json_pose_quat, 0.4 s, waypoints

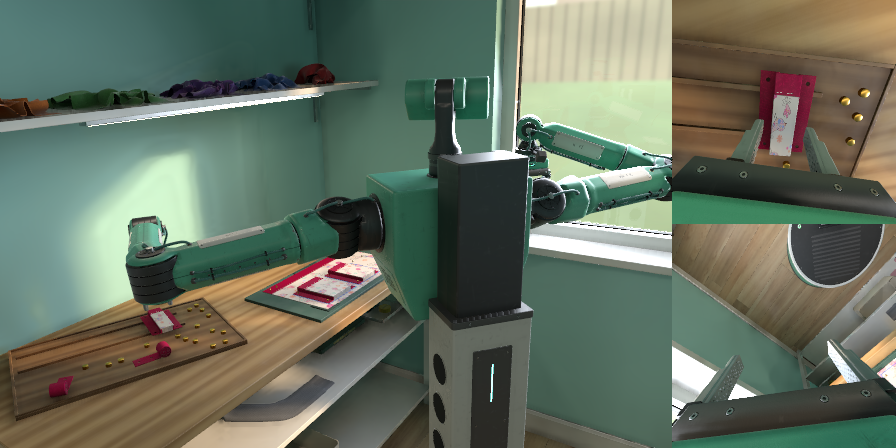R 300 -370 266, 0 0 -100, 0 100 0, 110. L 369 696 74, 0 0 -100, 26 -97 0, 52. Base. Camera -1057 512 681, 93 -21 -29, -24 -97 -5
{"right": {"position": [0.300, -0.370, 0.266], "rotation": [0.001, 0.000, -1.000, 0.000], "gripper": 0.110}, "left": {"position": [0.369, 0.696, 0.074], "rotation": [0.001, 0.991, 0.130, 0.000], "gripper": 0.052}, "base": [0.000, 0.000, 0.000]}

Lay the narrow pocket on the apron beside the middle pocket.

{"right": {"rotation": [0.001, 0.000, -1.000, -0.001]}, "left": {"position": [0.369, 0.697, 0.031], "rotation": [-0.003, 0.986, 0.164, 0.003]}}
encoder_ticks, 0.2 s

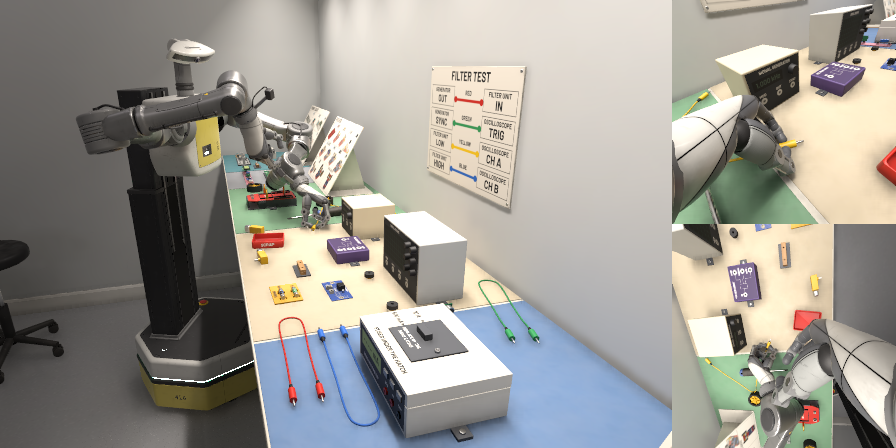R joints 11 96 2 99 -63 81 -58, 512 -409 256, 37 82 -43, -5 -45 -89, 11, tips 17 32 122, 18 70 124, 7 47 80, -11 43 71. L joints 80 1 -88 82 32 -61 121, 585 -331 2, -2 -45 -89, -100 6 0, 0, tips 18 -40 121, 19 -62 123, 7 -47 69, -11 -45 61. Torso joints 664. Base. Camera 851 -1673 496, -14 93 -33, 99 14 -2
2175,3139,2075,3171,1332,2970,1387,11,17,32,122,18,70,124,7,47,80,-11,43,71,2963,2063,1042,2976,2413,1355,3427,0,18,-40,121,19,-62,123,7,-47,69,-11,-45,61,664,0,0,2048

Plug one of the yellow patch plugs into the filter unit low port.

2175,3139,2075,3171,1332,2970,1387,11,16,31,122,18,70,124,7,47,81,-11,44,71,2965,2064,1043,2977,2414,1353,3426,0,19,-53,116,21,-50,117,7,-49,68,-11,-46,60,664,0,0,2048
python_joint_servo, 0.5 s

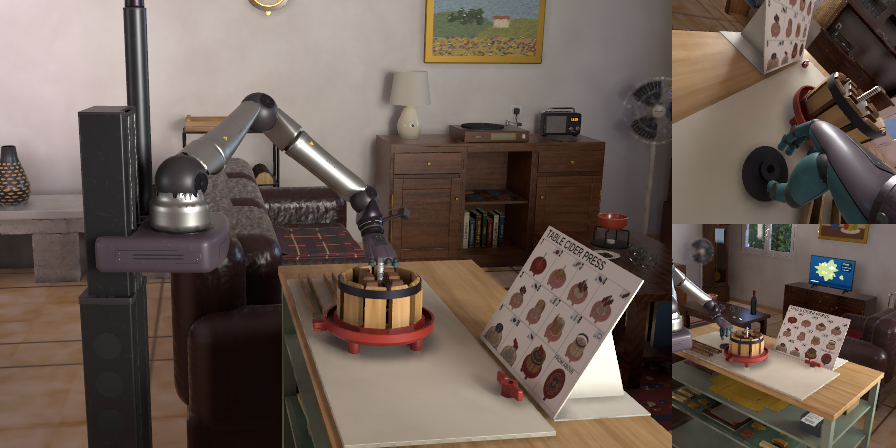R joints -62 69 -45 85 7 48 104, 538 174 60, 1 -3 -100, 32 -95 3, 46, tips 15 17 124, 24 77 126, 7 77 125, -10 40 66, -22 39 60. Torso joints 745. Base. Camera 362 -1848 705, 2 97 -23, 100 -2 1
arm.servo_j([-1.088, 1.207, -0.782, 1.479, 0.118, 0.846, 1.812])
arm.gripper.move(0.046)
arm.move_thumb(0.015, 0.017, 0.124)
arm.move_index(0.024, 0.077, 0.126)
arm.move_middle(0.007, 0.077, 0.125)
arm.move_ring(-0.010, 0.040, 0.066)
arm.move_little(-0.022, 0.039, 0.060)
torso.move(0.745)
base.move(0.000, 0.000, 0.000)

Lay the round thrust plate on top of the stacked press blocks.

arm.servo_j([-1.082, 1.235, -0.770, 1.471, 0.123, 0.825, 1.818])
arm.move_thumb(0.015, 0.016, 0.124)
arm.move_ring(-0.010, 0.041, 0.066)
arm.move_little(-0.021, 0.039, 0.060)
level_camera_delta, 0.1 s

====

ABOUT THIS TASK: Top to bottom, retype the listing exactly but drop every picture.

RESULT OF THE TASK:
json_pose_quat, 0.4 s, waypoints

R 300 -370 266, 0 0 -100, 0 100 0, 110. L 369 696 74, 0 0 -100, 26 -97 0, 52. Base. Camera -1057 512 681, 93 -21 -29, -24 -97 -5
{"right": {"position": [0.300, -0.370, 0.266], "rotation": [0.001, 0.000, -1.000, 0.000], "gripper": 0.110}, "left": {"position": [0.369, 0.696, 0.074], "rotation": [0.001, 0.991, 0.130, 0.000], "gripper": 0.052}, "base": [0.000, 0.000, 0.000]}

Lay the narrow pocket on the apron beside the middle pocket.

{"right": {"rotation": [0.001, 0.000, -1.000, -0.001]}, "left": {"position": [0.369, 0.697, 0.031], "rotation": [-0.003, 0.986, 0.164, 0.003]}}
encoder_ticks, 0.2 s

R joints 11 96 2 99 -63 81 -58, 512 -409 256, 37 82 -43, -5 -45 -89, 11, tips 17 32 122, 18 70 124, 7 47 80, -11 43 71. L joints 80 1 -88 82 32 -61 121, 585 -331 2, -2 -45 -89, -100 6 0, 0, tips 18 -40 121, 19 -62 123, 7 -47 69, -11 -45 61. Torso joints 664. Base. Camera 851 -1673 496, -14 93 -33, 99 14 -2
2175,3139,2075,3171,1332,2970,1387,11,17,32,122,18,70,124,7,47,80,-11,43,71,2963,2063,1042,2976,2413,1355,3427,0,18,-40,121,19,-62,123,7,-47,69,-11,-45,61,664,0,0,2048

Plug one of the yellow patch plugs into the filter unit low port.

2175,3139,2075,3171,1332,2970,1387,11,16,31,122,18,70,124,7,47,81,-11,44,71,2965,2064,1043,2977,2414,1353,3426,0,19,-53,116,21,-50,117,7,-49,68,-11,-46,60,664,0,0,2048
python_joint_servo, 0.5 s

R joints -62 69 -45 85 7 48 104, 538 174 60, 1 -3 -100, 32 -95 3, 46, tips 15 17 124, 24 77 126, 7 77 125, -10 40 66, -22 39 60. Torso joints 745. Base. Camera 362 -1848 705, 2 97 -23, 100 -2 1
arm.servo_j([-1.088, 1.207, -0.782, 1.479, 0.118, 0.846, 1.812])
arm.gripper.move(0.046)
arm.move_thumb(0.015, 0.017, 0.124)
arm.move_index(0.024, 0.077, 0.126)
arm.move_middle(0.007, 0.077, 0.125)
arm.move_ring(-0.010, 0.040, 0.066)
arm.move_little(-0.022, 0.039, 0.060)
torso.move(0.745)
base.move(0.000, 0.000, 0.000)

Lay the round thrust plate on top of the stacked press blocks.

arm.servo_j([-1.082, 1.235, -0.770, 1.471, 0.123, 0.825, 1.818])
arm.move_thumb(0.015, 0.016, 0.124)
arm.move_ring(-0.010, 0.041, 0.066)
arm.move_little(-0.021, 0.039, 0.060)
level_camera_delta, 0.1 s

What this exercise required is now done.